Cooper zegt dat hij al op jonge leeftijd wist dat hij wilde regisseren: “Ik bracht altijd al mijn tijd door, zoveel als ik kon, in montagekamers en het schaduwen van regisseurs en het stellen van vragen aan crewleden en het leren over lenzen enzovoort.”

Clay Enos/Warner Bros.

Ik had geen idee hoe ik moest ademen. Ik wist niets over zingen – niets. Het is zo’n moeilijke kunst om voor mensen te zingen, want je verliest meteen je adem als je nerveus bent. … Ik had geweldige leraren. Lukas Nelson een ongelooflijke muzikant waar ik mee werkte – hij en zijn band uren en uren en uren. Ik denk dat ik het heb kunnen doen omdat ik een goede leerling was en naar goede leraren heb geluisterd.

Over het uitvoeren van liedjes voor een live publiek voor de openingsscène van de film, en peptalks nodig had van geluidsmixer Steve Morrow

We gingen naar echte zalen. We gingen naar het Glastonbury muziekfestival … en we hadden vier minuten op het Pyramid Stage, dat is voor 80.000 mensen. … we sprongen acht minuten op het podium van Stagecoach voor 30.000 mensen en zongen dat nummer . Beide keren dacht ik, “Dit kan ik echt niet doen. Ik moet het gewoon uitspreken en dan kan ik het later opnemen.” Letterlijk beide keren, en beide werden omlijst door de film.

De Glastonbury was, zoals, de laatste dag van het filmen bijna en … Ik zei: “Nee, ik ga de teksten vergeten. Ik ga gewoon de camera zo zetten dat je mijn gezicht niet echt kunt zien.” En elke keer zei hij, “Je hebt al dit werk gedaan. Ik heb je het liedje al 100 keer horen zingen. Ga het gewoon doen.” Dus hij was geweldig.
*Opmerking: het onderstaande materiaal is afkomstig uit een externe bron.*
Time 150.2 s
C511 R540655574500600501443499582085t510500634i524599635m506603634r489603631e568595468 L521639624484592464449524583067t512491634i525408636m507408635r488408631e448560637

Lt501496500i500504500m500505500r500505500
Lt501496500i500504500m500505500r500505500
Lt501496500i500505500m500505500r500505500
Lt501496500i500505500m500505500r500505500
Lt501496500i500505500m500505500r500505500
Over het lijden aan een ooraandoening als kind, wat hem hielp zich te verhouden tot de tinnitus en het gehoorverlies van zijn personage

Ik had een cholesteatoom in mijn trommelvlies toen ik werd geboren, en ik had tonnen oorontstekingen, en ik moest het laten verwijderen. In die tijd deden ze een huidtransplantatie, dus ze sneden een deel van de huid rond je oor weg in plaats van een synthetisch stuk dat ze op je trommelvlies plaatsten. En er was zoveel littekenweefsel dat het nooit genas. Ik heb dus altijd een gat in mijn trommelvlies gehad. Hele zomers toen ik opgroeide, kon ik nooit het water in. Ik had makkelijk mijn gehoor in mijn rechteroor kunnen verliezen. Al die dingen waren erg aanwezig voor mij als kind, me schamen, niet in het zwembad kunnen met de andere kinderen, al dat soort dingen. Dus er was iets waar ik me echt mee kon identificeren. Ook oorsuizingen, ook al heb ik geen oorsuizingen, ik weet wel hoe het rinkelen klinkt, want als je een oorontsteking hebt, is dat heel vergelijkbaar. Het kan zo’n zelfde toon zijn. Dus ik had het gevoel van, oh hier is iets waar ik echt niet op in kon gaan, maar gewoon helemaal bij stil kon staan.

Lauren Krenzel en Seth Kelley produceerden en bewerkten dit interview voor uitzending. Bridget Bentz, Molly Seavy-Nesper en Patrick Jarenwattananon bewerkten het voor het web.

Geef een antwoord

Het e-mailadres wordt niet gepubliceerd.